Uno dei temi che Malatesta affronta in questo suo ripensamento è quello del rapporto fra minoranze coscienti e masse, e dei rapporti fra le rispettive organizzazioni.
A questo proposito è importante segnalare che “L’Associazione” fin dal primo numero espone il programma di un’organizzazione anarchica, caratterizzandosi quindi per la volontà rivolgersi ad una minoranza cosciente ben precisa e rompendo con la tradizione internazionalista di aspirare alla rappresentanza di tutti i lavoratori.
Un’importante esperienza nell’evoluzione del pensiero di Malatesta fu il grande sciopero dei portuali inglesi e il successivo sciopero dei portuali di Rotterdam. Malatesta partecipò al movimento di supporto alla lotta dei portuali e intessé rapporti personali con numerosi protagonisti di quelle lotte, fra cui Tom Mann, autorevole esponente del sindacato dei portuali. In quella occasione Malatesta si rese conto di come il comportamento delle masse si modificasse sotto la spinta delle lotte che portavano avanti, nonostante la distanza che le separava dalle minoranze coscienti.
La sua riflessione quindi si sviluppa attorno a due temi fondamentali: la necessità per le minoranze coscienti, in particolare il movimento anarchico, di “andare verso il popolo”, l’impossibilità di definire l’esito di una lotta a partire dal livello di coscienza iniziale delle masse.

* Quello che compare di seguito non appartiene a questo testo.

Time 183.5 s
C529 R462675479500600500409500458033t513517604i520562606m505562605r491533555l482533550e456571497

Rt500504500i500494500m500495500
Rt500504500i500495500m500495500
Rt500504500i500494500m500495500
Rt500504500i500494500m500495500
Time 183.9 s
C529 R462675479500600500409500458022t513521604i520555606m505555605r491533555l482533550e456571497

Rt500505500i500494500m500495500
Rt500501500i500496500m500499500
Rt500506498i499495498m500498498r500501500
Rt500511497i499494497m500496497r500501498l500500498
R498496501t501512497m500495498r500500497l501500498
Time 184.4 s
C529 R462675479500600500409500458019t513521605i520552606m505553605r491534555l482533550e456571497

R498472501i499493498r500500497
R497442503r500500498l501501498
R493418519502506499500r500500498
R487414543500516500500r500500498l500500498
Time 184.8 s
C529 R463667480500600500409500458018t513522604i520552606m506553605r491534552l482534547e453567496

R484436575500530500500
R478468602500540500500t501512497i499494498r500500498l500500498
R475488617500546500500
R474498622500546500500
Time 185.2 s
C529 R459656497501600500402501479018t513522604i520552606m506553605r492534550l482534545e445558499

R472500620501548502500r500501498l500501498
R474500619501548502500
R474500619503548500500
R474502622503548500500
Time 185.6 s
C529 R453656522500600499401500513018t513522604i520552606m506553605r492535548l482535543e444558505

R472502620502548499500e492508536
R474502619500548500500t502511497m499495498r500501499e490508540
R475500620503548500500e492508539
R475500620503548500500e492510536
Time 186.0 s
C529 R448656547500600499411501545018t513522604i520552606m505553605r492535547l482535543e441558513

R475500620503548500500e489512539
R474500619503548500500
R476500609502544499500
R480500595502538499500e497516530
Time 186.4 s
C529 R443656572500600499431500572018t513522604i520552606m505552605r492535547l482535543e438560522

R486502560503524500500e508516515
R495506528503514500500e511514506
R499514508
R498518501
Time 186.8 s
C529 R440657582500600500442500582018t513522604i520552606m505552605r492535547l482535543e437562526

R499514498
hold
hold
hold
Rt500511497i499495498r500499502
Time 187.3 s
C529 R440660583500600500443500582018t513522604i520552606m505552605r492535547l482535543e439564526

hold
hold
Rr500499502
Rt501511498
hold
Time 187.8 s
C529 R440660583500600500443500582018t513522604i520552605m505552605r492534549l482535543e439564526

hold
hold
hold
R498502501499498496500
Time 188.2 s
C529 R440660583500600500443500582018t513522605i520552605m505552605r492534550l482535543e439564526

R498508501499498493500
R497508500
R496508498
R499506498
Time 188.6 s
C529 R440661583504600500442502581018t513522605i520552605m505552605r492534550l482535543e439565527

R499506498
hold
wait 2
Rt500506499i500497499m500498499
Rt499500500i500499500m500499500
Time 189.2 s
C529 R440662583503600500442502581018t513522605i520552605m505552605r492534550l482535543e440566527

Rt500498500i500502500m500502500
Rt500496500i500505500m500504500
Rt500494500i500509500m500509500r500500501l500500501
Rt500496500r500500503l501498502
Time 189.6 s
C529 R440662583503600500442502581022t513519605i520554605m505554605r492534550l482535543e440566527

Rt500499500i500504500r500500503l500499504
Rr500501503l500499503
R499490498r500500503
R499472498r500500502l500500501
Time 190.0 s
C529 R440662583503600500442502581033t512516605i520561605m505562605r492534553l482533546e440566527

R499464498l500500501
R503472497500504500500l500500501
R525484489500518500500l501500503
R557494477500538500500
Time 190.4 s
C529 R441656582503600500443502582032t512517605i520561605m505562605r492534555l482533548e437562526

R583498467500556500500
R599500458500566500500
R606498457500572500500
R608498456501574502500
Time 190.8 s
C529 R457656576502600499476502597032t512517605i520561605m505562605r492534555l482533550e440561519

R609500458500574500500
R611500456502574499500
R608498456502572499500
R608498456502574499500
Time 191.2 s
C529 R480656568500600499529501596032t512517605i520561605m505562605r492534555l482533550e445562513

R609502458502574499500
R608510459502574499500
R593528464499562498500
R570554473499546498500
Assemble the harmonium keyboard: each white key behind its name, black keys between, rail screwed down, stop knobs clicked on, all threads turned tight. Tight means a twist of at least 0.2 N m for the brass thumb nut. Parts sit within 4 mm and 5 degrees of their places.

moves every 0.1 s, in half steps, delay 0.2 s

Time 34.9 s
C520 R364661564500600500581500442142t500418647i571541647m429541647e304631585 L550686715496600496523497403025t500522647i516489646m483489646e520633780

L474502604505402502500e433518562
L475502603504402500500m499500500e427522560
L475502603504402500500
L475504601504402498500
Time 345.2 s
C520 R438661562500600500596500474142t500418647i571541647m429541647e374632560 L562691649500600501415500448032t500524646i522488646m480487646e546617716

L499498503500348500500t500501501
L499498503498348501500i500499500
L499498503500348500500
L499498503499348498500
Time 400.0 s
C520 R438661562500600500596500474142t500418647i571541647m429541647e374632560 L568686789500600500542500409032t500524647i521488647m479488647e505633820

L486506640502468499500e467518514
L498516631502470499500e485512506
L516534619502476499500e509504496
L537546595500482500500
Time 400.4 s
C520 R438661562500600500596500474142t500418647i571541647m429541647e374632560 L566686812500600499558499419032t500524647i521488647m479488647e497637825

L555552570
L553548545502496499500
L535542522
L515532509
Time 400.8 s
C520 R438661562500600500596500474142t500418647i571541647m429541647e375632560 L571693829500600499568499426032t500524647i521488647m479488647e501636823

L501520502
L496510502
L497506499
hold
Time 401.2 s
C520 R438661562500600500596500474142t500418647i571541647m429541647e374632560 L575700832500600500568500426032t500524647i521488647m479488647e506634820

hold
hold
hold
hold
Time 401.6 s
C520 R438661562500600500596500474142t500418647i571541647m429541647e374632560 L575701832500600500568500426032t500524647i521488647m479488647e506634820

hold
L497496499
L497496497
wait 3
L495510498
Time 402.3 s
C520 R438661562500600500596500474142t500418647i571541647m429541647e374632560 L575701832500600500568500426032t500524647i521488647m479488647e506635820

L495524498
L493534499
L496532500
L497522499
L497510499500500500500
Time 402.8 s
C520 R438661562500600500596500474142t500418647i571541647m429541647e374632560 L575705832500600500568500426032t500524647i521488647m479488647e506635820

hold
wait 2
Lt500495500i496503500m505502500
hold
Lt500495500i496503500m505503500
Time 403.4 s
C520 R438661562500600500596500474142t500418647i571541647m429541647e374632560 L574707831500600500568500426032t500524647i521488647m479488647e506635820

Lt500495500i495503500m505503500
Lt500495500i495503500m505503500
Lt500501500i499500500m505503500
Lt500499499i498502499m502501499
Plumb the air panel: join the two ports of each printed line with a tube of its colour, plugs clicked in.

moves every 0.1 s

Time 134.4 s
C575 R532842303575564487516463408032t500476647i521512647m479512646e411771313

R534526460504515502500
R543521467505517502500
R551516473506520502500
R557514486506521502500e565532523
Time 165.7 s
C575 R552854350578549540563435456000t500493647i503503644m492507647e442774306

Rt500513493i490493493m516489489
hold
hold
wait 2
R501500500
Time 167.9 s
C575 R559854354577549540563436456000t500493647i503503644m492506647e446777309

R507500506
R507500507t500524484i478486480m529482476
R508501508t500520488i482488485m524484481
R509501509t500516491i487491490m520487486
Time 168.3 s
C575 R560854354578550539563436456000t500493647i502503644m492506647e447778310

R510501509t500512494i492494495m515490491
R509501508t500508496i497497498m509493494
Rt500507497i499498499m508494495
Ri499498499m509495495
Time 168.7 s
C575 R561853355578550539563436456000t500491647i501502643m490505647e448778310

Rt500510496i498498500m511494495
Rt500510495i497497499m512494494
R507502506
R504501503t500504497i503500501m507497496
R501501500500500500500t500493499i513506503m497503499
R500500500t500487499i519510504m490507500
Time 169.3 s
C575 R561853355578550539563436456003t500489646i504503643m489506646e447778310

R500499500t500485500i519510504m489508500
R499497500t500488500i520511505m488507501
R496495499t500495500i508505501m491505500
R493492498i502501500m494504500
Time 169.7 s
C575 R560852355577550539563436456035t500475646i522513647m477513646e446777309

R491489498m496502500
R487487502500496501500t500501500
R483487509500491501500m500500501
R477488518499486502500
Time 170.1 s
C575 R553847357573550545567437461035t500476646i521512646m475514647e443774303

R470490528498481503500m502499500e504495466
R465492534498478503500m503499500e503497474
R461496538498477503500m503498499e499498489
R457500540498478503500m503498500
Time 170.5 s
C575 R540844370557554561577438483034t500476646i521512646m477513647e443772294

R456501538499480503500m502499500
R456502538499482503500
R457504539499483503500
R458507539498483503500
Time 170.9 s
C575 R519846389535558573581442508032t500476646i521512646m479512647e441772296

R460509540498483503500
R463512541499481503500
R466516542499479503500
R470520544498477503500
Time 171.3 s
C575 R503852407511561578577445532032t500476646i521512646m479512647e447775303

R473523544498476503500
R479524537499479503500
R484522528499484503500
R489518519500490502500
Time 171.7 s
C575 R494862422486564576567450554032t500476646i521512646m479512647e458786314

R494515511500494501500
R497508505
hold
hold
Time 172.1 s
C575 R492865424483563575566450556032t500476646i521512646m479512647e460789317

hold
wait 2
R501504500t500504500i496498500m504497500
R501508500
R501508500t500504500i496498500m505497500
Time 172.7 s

Questo porta Malatesta a ripensare l’esperienza all’interno dell’Internazionale. Essa era stata un’organizzazione che riuniva sia minoranze coscienti che lavoratori spinti solo dalla necessità di resistere all’arroganza dei padroni. In questo contesto le minoranze coscienti avevano di fronte due strade: o adeguarsi al livello di coscienza delle masse o imporre obiettivi sempre più avanzati illudendosi che le masse le seguissero.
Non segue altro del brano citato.